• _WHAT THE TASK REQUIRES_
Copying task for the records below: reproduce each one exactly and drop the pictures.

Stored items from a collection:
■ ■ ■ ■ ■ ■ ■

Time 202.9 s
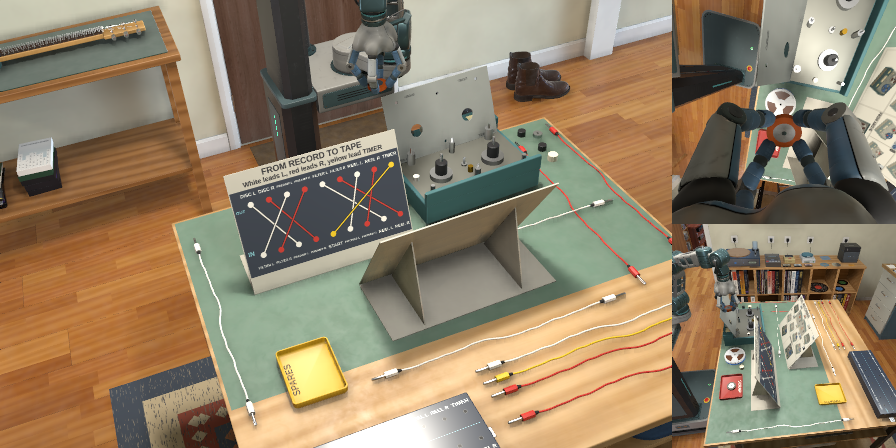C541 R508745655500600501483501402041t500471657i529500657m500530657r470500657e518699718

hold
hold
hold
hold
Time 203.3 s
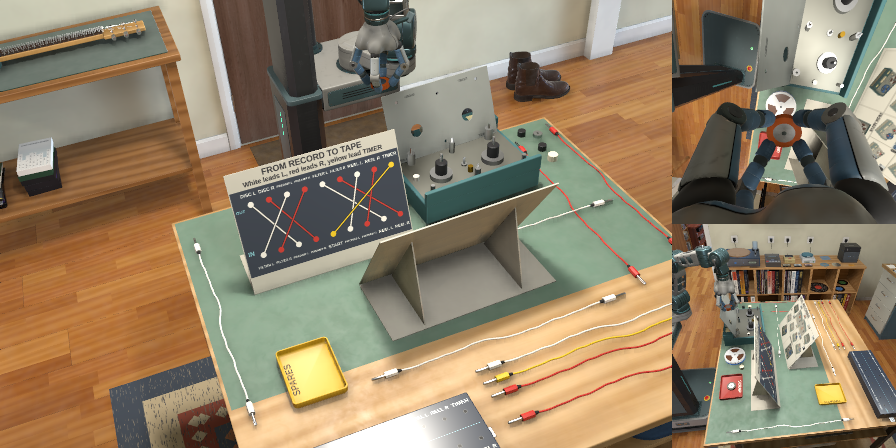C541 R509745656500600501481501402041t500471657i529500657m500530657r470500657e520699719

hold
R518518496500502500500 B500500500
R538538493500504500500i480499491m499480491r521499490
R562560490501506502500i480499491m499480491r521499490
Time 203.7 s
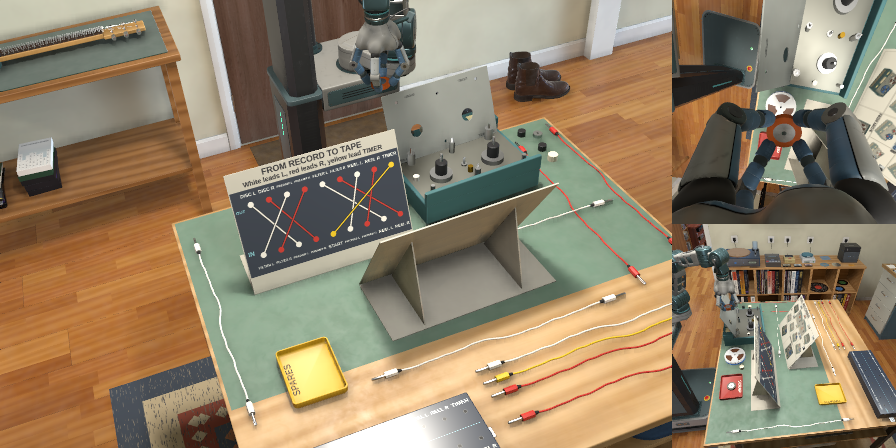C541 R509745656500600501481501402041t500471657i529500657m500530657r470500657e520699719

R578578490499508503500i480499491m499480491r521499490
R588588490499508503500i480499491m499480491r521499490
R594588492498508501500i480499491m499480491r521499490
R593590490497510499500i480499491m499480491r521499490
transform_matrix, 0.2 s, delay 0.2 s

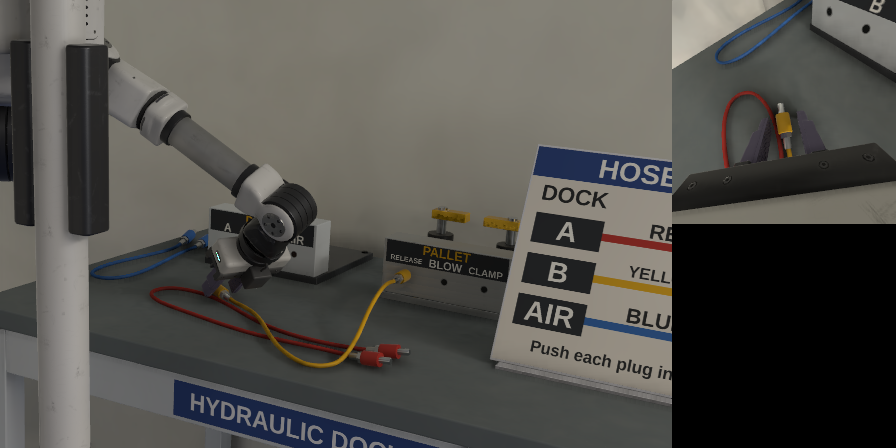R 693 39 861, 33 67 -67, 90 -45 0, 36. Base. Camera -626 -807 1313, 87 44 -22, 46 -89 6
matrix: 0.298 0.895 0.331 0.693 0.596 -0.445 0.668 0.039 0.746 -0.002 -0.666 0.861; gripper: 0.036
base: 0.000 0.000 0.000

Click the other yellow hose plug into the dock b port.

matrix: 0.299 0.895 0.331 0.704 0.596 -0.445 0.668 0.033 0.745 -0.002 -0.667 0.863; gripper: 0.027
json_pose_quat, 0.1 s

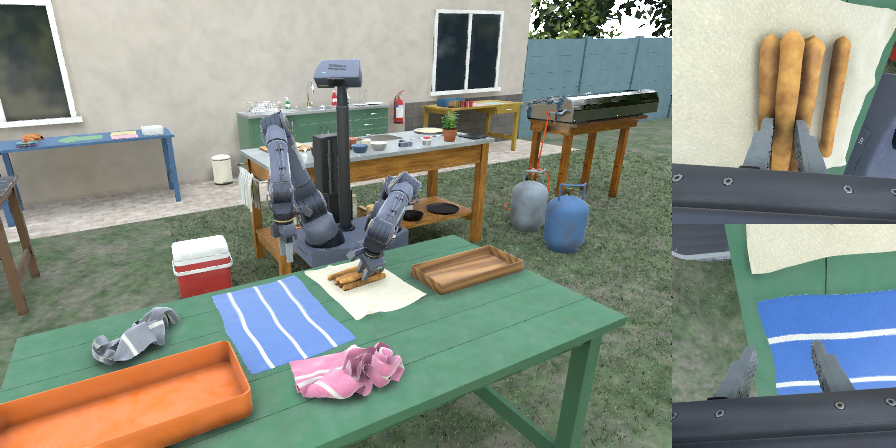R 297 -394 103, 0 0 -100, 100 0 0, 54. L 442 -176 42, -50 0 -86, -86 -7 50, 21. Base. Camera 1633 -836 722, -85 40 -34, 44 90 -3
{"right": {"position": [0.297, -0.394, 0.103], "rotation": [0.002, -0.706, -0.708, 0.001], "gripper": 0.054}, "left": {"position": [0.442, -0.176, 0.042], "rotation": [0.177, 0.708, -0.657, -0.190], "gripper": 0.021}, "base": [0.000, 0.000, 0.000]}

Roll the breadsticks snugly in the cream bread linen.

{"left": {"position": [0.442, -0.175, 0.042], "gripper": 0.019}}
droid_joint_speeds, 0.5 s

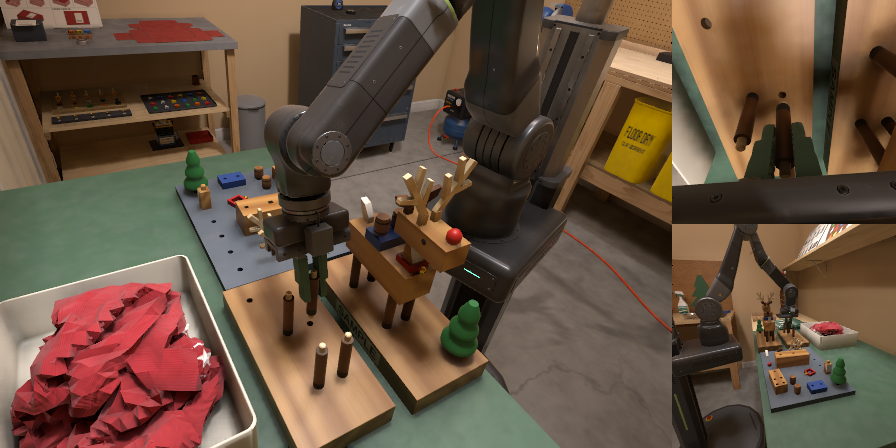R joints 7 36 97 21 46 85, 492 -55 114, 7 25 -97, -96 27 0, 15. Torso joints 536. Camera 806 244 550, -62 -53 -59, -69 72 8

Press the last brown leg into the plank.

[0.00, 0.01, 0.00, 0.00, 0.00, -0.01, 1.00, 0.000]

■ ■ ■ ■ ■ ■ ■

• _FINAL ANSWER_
Time 202.9 s
C541 R508745655500600501483501402041t500471657i529500657m500530657r470500657e518699718

hold
hold
hold
hold
Time 203.3 s
C541 R509745656500600501481501402041t500471657i529500657m500530657r470500657e520699719

hold
R518518496500502500500 B500500500
R538538493500504500500i480499491m499480491r521499490
R562560490501506502500i480499491m499480491r521499490
Time 203.7 s
C541 R509745656500600501481501402041t500471657i529500657m500530657r470500657e520699719

R578578490499508503500i480499491m499480491r521499490
R588588490499508503500i480499491m499480491r521499490
R594588492498508501500i480499491m499480491r521499490
R593590490497510499500i480499491m499480491r521499490
transform_matrix, 0.2 s, delay 0.2 s

R 693 39 861, 33 67 -67, 90 -45 0, 36. Base. Camera -626 -807 1313, 87 44 -22, 46 -89 6
matrix: 0.298 0.895 0.331 0.693 0.596 -0.445 0.668 0.039 0.746 -0.002 -0.666 0.861; gripper: 0.036
base: 0.000 0.000 0.000

Click the other yellow hose plug into the dock b port.

matrix: 0.299 0.895 0.331 0.704 0.596 -0.445 0.668 0.033 0.745 -0.002 -0.667 0.863; gripper: 0.027
json_pose_quat, 0.1 s

R 297 -394 103, 0 0 -100, 100 0 0, 54. L 442 -176 42, -50 0 -86, -86 -7 50, 21. Base. Camera 1633 -836 722, -85 40 -34, 44 90 -3
{"right": {"position": [0.297, -0.394, 0.103], "rotation": [0.002, -0.706, -0.708, 0.001], "gripper": 0.054}, "left": {"position": [0.442, -0.176, 0.042], "rotation": [0.177, 0.708, -0.657, -0.190], "gripper": 0.021}, "base": [0.000, 0.000, 0.000]}

Roll the breadsticks snugly in the cream bread linen.

{"left": {"position": [0.442, -0.175, 0.042], "gripper": 0.019}}
droid_joint_speeds, 0.5 s

R joints 7 36 97 21 46 85, 492 -55 114, 7 25 -97, -96 27 0, 15. Torso joints 536. Camera 806 244 550, -62 -53 -59, -69 72 8

Press the last brown leg into the plank.

[0.00, 0.01, 0.00, 0.00, 0.00, -0.01, 1.00, 0.000]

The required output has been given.